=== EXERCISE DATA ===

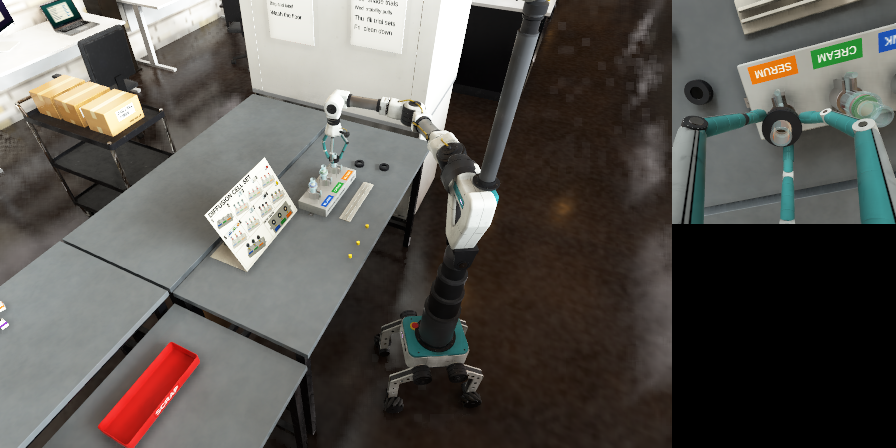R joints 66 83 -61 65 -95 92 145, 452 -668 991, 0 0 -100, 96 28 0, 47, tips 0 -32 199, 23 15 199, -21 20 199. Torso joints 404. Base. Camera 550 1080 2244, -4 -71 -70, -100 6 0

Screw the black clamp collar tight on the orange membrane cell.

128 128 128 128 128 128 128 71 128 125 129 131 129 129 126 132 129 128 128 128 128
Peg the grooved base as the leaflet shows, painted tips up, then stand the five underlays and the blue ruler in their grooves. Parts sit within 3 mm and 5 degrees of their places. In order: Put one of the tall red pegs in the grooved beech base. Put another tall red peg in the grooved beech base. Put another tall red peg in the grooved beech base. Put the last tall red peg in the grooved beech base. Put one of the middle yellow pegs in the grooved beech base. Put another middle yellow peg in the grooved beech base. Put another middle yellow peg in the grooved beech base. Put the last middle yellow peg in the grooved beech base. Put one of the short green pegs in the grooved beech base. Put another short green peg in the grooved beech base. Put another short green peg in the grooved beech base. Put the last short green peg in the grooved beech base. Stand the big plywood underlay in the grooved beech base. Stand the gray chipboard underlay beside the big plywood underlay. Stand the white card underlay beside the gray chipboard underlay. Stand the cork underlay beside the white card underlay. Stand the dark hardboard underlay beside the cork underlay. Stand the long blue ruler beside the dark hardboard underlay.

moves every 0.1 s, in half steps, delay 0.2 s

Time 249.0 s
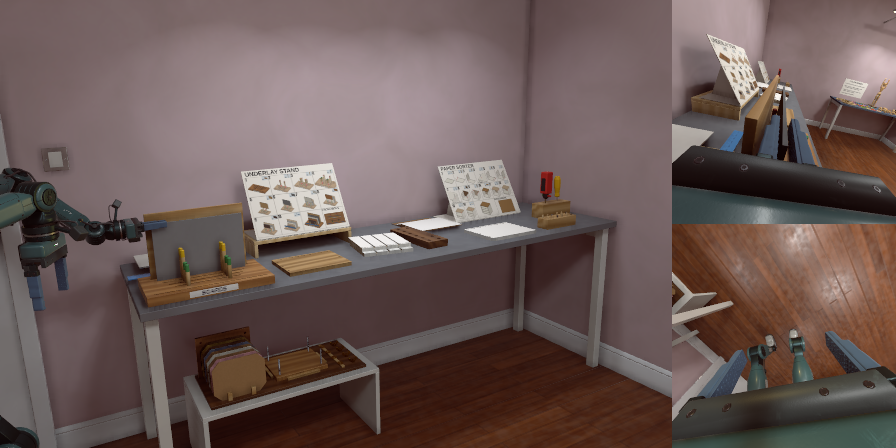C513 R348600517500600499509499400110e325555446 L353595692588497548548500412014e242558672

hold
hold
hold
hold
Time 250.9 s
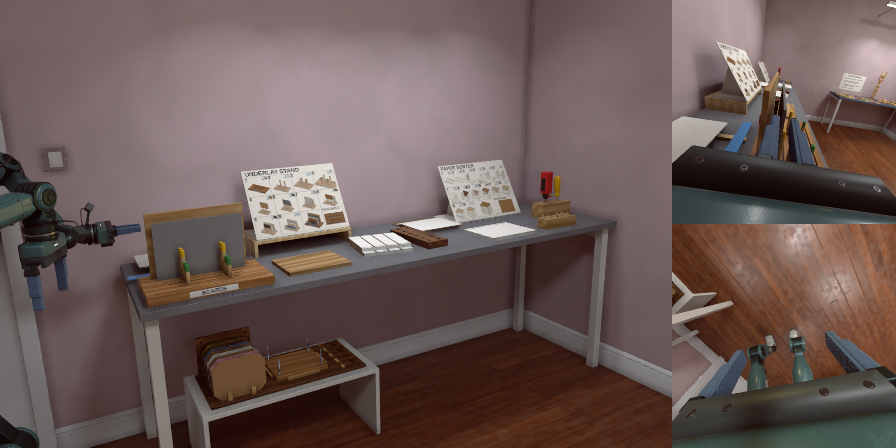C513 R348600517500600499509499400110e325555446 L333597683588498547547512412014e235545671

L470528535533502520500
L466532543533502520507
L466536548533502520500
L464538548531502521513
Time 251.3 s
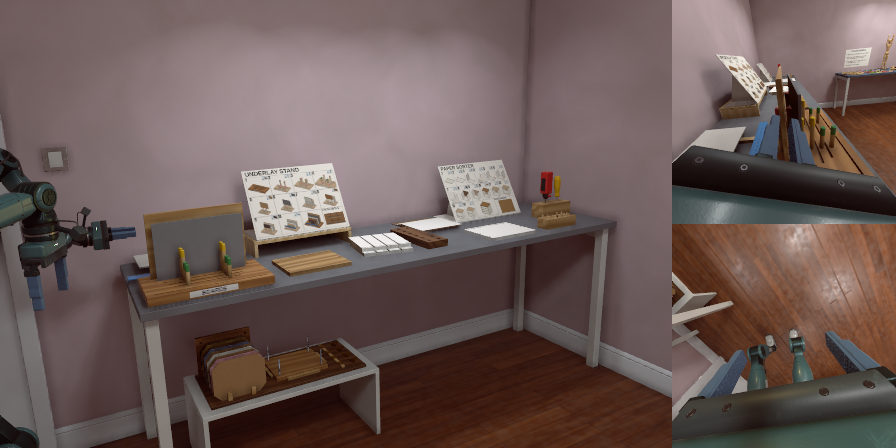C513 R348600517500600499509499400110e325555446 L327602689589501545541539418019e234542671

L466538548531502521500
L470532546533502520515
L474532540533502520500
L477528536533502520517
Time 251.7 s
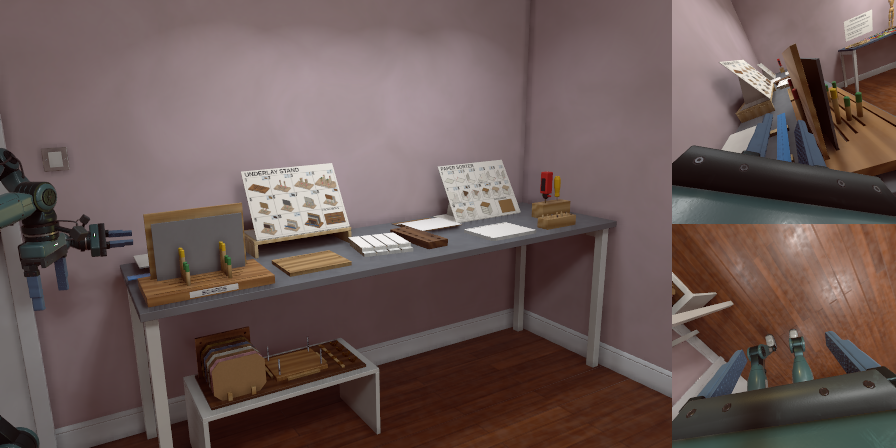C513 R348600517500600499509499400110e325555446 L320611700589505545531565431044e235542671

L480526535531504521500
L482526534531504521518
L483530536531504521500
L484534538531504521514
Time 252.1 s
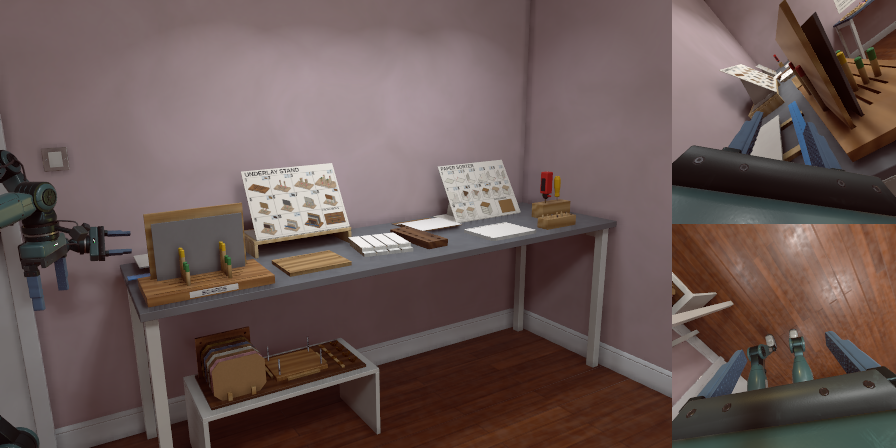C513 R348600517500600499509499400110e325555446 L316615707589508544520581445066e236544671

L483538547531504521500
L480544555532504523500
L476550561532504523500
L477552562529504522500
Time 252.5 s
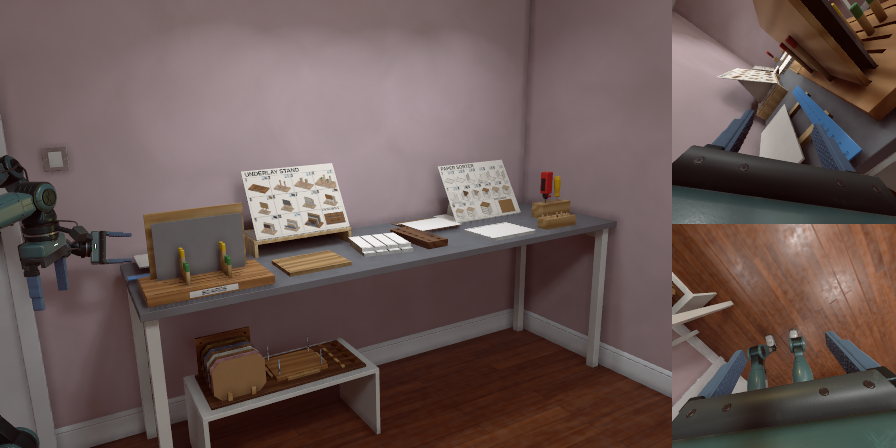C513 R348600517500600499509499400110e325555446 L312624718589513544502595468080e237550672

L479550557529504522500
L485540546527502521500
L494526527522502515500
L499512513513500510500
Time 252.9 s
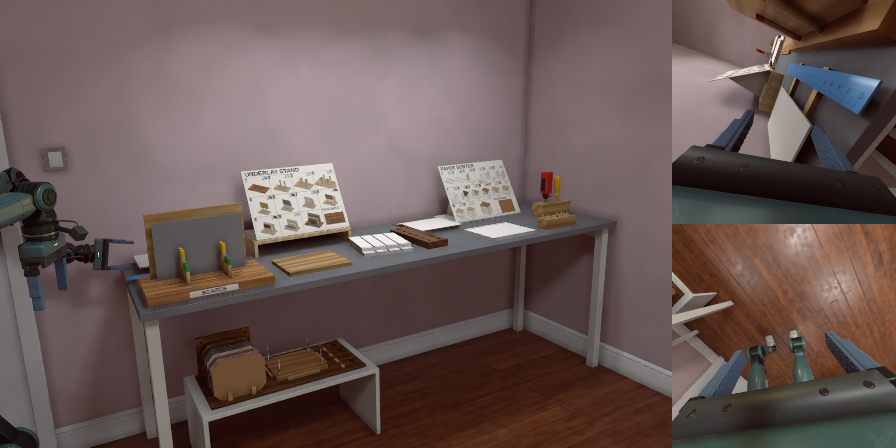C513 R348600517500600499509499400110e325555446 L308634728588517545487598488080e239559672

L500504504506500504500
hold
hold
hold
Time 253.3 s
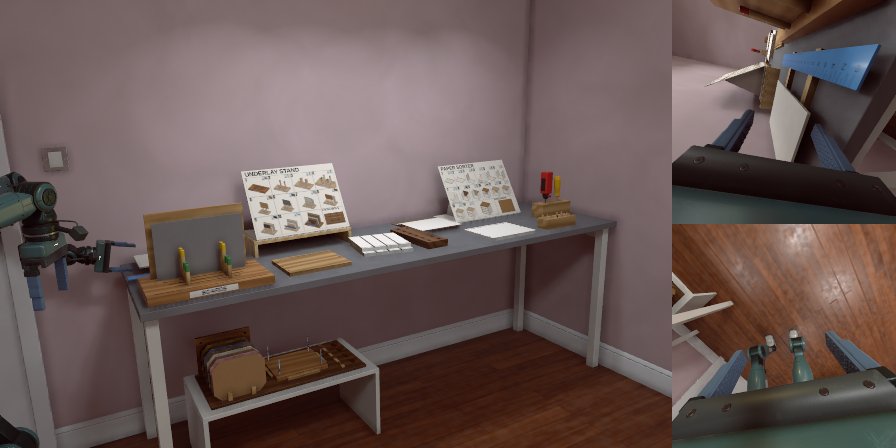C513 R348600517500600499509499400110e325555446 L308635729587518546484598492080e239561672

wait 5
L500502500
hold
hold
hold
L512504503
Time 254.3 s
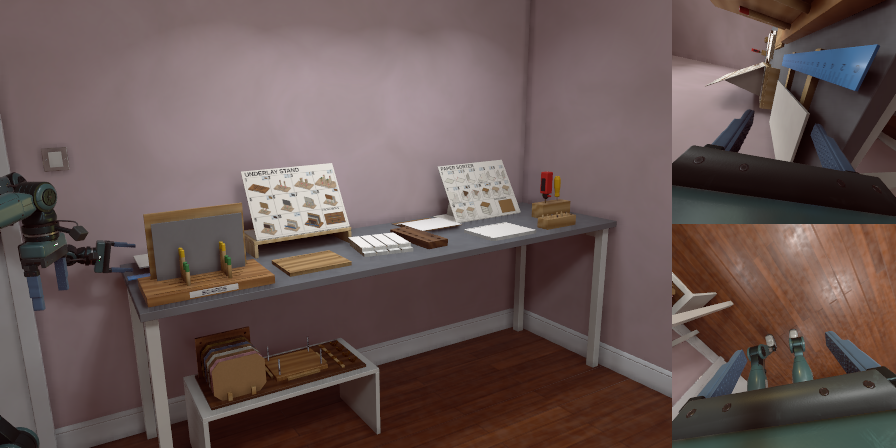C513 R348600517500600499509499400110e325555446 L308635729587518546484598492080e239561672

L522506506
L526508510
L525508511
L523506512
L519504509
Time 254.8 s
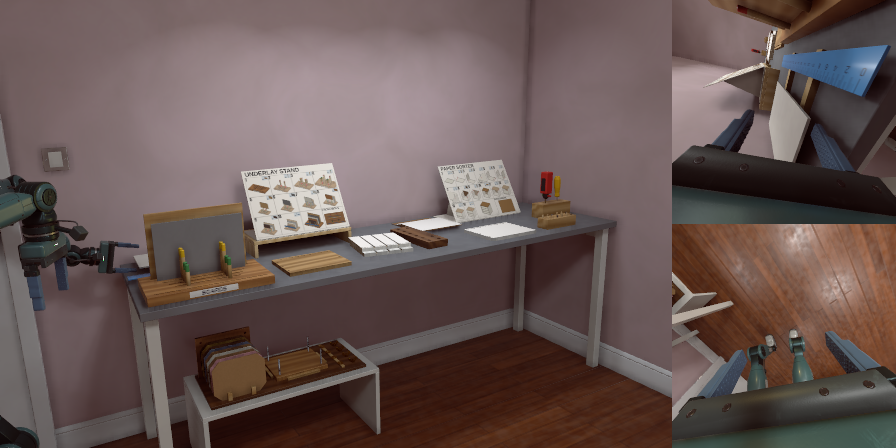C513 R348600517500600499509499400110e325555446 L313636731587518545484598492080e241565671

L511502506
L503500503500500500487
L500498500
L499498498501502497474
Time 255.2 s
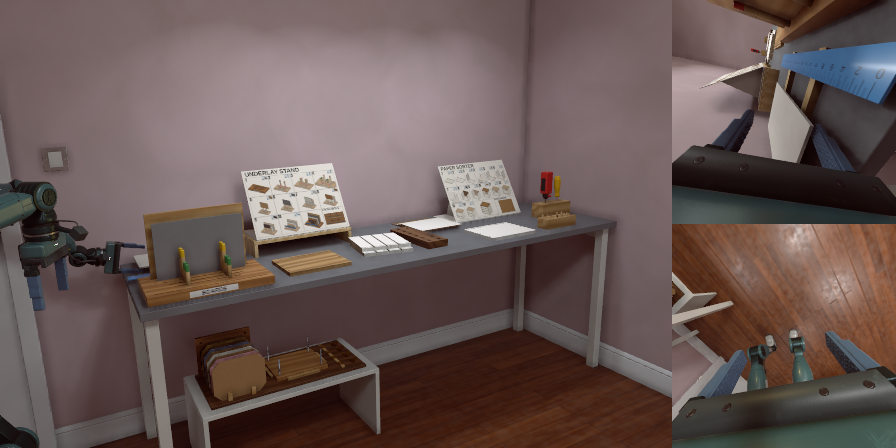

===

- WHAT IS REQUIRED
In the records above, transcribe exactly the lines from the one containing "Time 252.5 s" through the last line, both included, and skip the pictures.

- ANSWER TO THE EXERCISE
Time 252.5 s
C513 R348600517500600499509499400110e325555446 L312624718589513544502595468080e237550672

L479550557529504522500
L485540546527502521500
L494526527522502515500
L499512513513500510500
Time 252.9 s
C513 R348600517500600499509499400110e325555446 L308634728588517545487598488080e239559672

L500504504506500504500
hold
hold
hold
Time 253.3 s
C513 R348600517500600499509499400110e325555446 L308635729587518546484598492080e239561672

wait 5
L500502500
hold
hold
hold
L512504503
Time 254.3 s
C513 R348600517500600499509499400110e325555446 L308635729587518546484598492080e239561672

L522506506
L526508510
L525508511
L523506512
L519504509
Time 254.8 s
C513 R348600517500600499509499400110e325555446 L313636731587518545484598492080e241565671

L511502506
L503500503500500500487
L500498500
L499498498501502497474
Time 255.2 s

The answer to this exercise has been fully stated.